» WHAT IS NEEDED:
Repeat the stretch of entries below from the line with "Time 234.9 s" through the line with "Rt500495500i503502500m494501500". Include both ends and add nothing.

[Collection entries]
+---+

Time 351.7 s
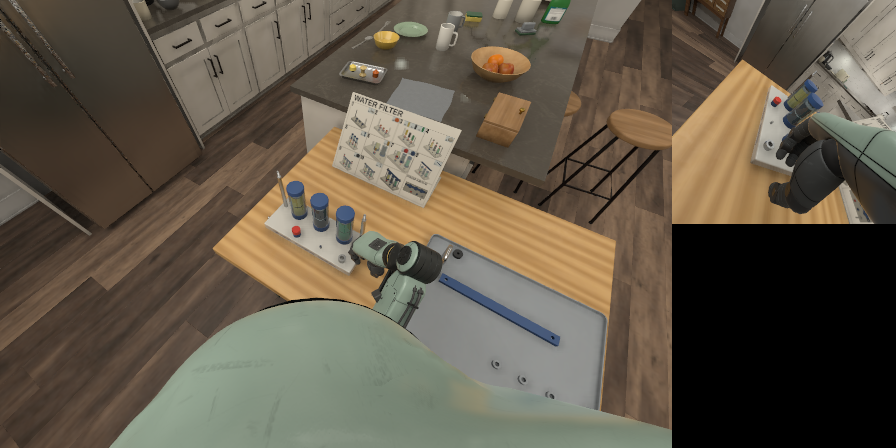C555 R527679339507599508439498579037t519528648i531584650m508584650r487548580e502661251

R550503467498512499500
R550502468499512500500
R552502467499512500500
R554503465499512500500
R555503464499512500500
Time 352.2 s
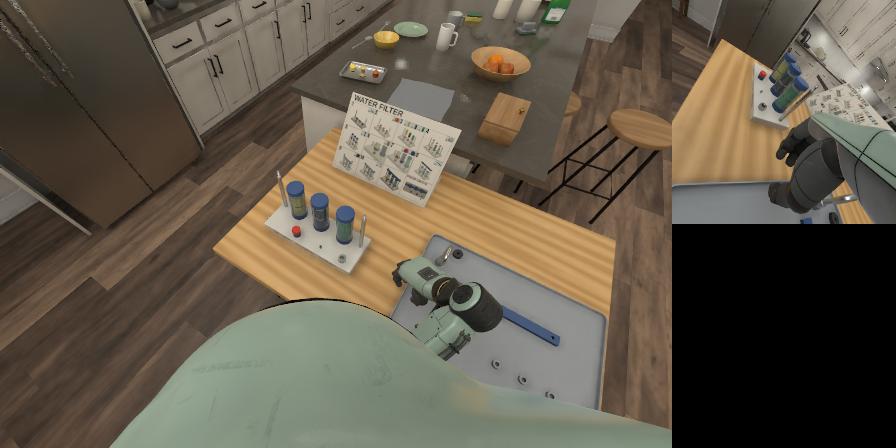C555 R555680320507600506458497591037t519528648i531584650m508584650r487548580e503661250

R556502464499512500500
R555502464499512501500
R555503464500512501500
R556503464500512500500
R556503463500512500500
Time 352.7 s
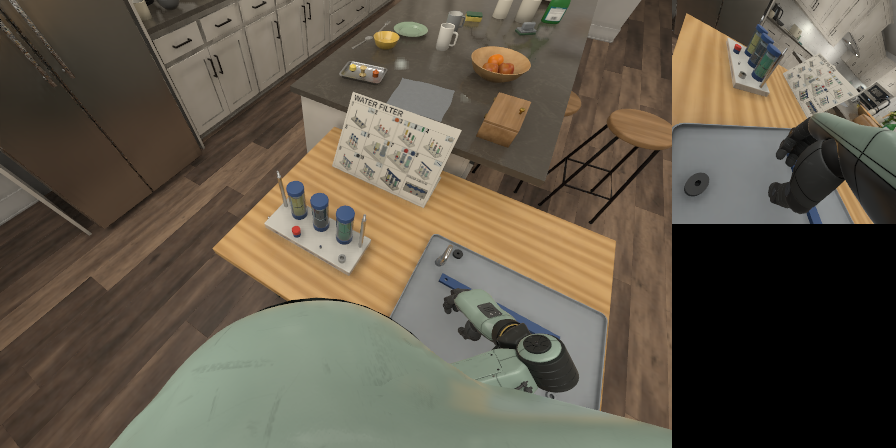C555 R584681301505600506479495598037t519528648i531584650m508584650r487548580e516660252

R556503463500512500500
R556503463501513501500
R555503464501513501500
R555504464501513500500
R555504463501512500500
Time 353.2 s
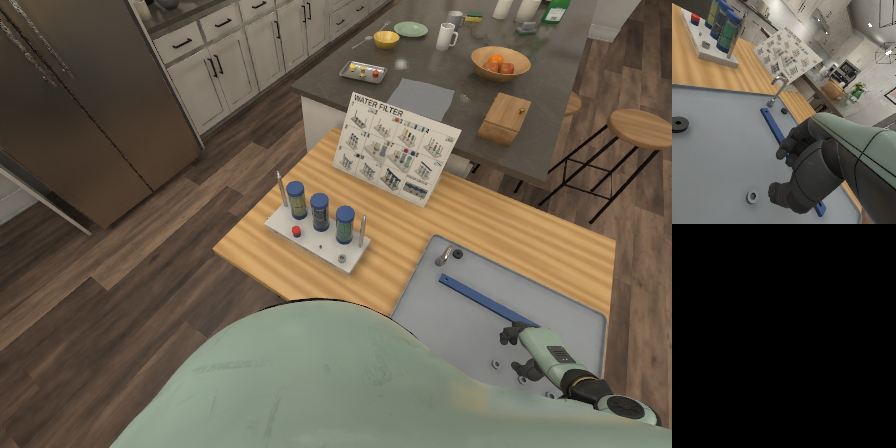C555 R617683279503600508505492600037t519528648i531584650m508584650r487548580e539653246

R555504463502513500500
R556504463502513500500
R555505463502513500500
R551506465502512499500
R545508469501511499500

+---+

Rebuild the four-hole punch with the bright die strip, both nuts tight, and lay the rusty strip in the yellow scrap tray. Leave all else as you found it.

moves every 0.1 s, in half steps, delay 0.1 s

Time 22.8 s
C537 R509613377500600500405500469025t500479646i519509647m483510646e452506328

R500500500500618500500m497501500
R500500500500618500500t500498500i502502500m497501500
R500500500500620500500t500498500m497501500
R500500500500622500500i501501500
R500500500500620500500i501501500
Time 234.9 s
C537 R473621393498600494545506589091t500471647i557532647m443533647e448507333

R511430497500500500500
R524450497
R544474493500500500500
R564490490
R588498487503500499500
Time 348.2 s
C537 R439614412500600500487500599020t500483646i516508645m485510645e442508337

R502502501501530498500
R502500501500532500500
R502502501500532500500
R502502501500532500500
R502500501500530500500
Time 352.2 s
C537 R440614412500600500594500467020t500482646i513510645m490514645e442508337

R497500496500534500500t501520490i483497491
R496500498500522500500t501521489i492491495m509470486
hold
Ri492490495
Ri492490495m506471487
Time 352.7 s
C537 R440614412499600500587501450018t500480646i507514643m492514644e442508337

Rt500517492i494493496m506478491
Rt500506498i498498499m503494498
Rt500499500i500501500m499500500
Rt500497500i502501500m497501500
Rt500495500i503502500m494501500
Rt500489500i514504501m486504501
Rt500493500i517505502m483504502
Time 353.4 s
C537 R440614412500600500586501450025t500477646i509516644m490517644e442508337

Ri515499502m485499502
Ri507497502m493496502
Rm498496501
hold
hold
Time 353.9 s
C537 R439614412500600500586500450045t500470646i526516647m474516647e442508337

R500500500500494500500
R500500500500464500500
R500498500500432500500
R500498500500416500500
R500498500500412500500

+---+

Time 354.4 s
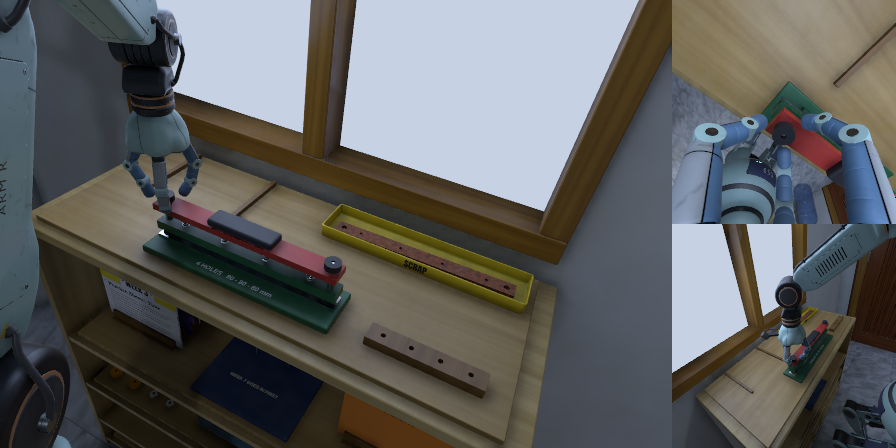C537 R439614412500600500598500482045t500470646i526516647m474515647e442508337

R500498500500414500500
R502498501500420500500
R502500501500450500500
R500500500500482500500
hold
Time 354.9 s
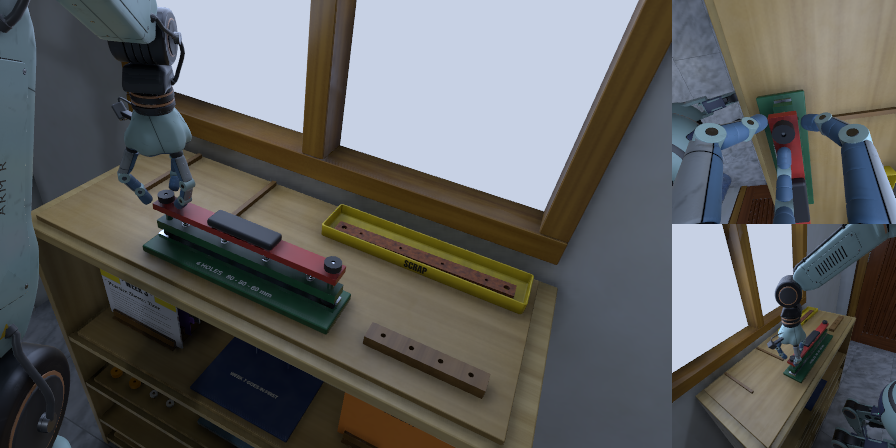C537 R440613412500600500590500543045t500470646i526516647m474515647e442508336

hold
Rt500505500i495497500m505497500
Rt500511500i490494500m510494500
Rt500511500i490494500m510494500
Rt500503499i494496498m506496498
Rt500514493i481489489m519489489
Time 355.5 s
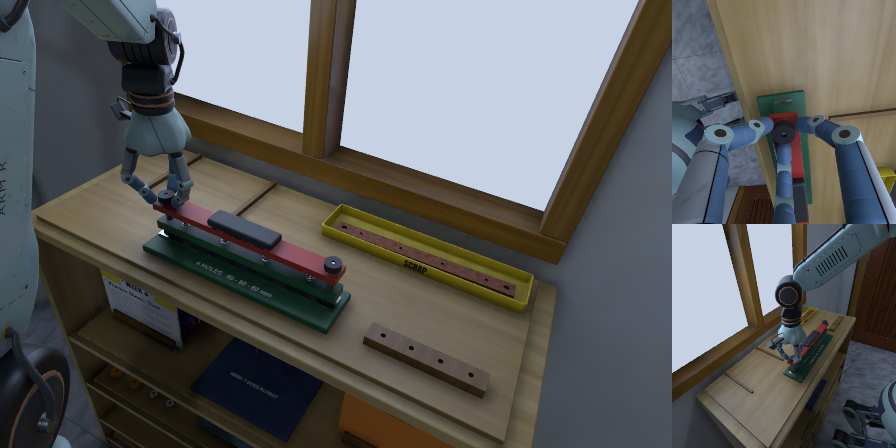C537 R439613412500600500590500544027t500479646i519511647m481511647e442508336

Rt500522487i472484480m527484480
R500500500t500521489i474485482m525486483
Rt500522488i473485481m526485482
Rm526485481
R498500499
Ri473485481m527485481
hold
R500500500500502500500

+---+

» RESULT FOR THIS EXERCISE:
Time 234.9 s
C537 R473621393498600494545506589091t500471647i557532647m443533647e448507333

R511430497500500500500
R524450497
R544474493500500500500
R564490490
R588498487503500499500
Time 348.2 s
C537 R439614412500600500487500599020t500483646i516508645m485510645e442508337

R502502501501530498500
R502500501500532500500
R502502501500532500500
R502502501500532500500
R502500501500530500500
Time 352.2 s
C537 R440614412500600500594500467020t500482646i513510645m490514645e442508337

R497500496500534500500t501520490i483497491
R496500498500522500500t501521489i492491495m509470486
hold
Ri492490495
Ri492490495m506471487
Time 352.7 s
C537 R440614412499600500587501450018t500480646i507514643m492514644e442508337

Rt500517492i494493496m506478491
Rt500506498i498498499m503494498
Rt500499500i500501500m499500500
Rt500497500i502501500m497501500
Rt500495500i503502500m494501500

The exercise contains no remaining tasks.